When viewed with an XHTML-savvy web broswer -- such as Mozilla or Internet Explorer, Konqueror or Opera -- the raw XHTML+HEML document appears as a normal web page. However, when it is passed through the 0.5.6 Heml webapp, a sidebar is appended to the document, with links to the maps and timelines corresponding to the events included in the document. The events themselves are represented in-line by a blue 'H'. Mousing over this brings up the date and label of the event, as well as a link to a map, if appropriate. Upon clicking on the 'H', a popup window appears listing participants, references, etc. for this event.

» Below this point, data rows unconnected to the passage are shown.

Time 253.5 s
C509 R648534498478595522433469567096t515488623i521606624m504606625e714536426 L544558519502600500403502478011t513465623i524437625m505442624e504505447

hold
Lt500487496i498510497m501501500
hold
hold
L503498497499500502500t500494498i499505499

Existing web pages can be retrofitted with Heml events thus:

  1. Convert HTML web page to XHTML using tidy. This command converts FILE_IN.html and saves the result as FILE_OUT.xhtml:
    tidy -asxml -n -o FILE_OUT.xhtml FILE_IN.html 
  2. Add namespace declarations for heml, geo and xlink to the <html> element:
    <html xmlns="http://www.w3.org/1999/xhtml" 
    xmlns:xlink="http://www.w3.org/1999/xlink" 
    xmlns:heml="http://www.heml.org/schemas/2003-09-17/heml" 
    xmlns:geo="http://www.w3.org/2003/01/geo/wgs84_pos#"
    >
    If you wish to validate your xhtml+heml document, you will also need to provide the schema location:
    <html xmlns="http://www.w3.org/1999/xhtml" 
    xmlns:xlink="http://www.w3.org/1999/xlink" 
    xmlns:heml="http://www.heml.org/schemas/2003-09-17/heml" 
    xmlns:geo="http://www.w3.org/2003/01/geo/wgs84_pos#"
    xmlns:xsi="http://www.w3.org/2001/XMLSchema-instance" 
    xsi:schemaLocation="http://www.w3.org/1999/xhtml 
    http://heml.mta.ca/Schemas/2003-09-17/xhtml+heml.xsd"
    >
  3. Add definitions of Persons, Locations, Keywords, etc. in a heml:Definitions element, within the xhtml:head element.
     <heml:Definitions>
      <heml:LocationDefinitions>
        <heml:Location uri="#bonn">
          <heml:LocationLabelSet>
            <heml:Label xml:lang="en" >Bonn</heml:Label>
          </heml:LocationLabelSet>
          <geo:Point>
            <geo:lat>7.0666666666</geo:lat>
            <geo:long>50.733333333</geo:long>
          </geo:Point>
        </heml:Location>
        <-- Further definitions continue here ...  -->
    
    
  4. Add Heml events where text usually appears:
    <b>He was born in the German town of Bonn</b> 
    on the 16th of December 1770.
      <heml:Event xmlns:heml="http://www.heml.org/schemas/2003-09-17/heml"
         ="#beethoven_born">
        <heml:EventLabelSet>
          <heml:Label xml:lang="en">Beethoven Born</heml:Label>
        </heml:EventLabelSet>
        <heml:Chronology>
          <heml:Date>1770-12-16</heml:Date>
        </heml:Chronology>
        <heml:LocationRef uriRef="#bonn"/>
      </heml:Event>
    His grandfather Ludwig and his father Johann were
    both musicians.
    
  5. Check the document for validity and/or well-formedness.
  6. Test out your XHTML+HEML document by passing it through the Heml server. If your document is published on the web at http://mycompany.com/mydocument.xhtml, you can look at a transformed version at the URL: http://heml.mta.ca/heml-cocoon/text.html?url=http://mycompany.com/mydocument.xhtml. When using the Heml webapp as a proxy server in this way, the transformation is quite slow because the webapp does not cache any resources. For long-term use, download the webapp and install your documents on a local filesystem.

A future version of Heml will include the concepts of chronological or chronographic uncertainty, relative offsets and recurring classes of events, such as the coronation of a line of kings.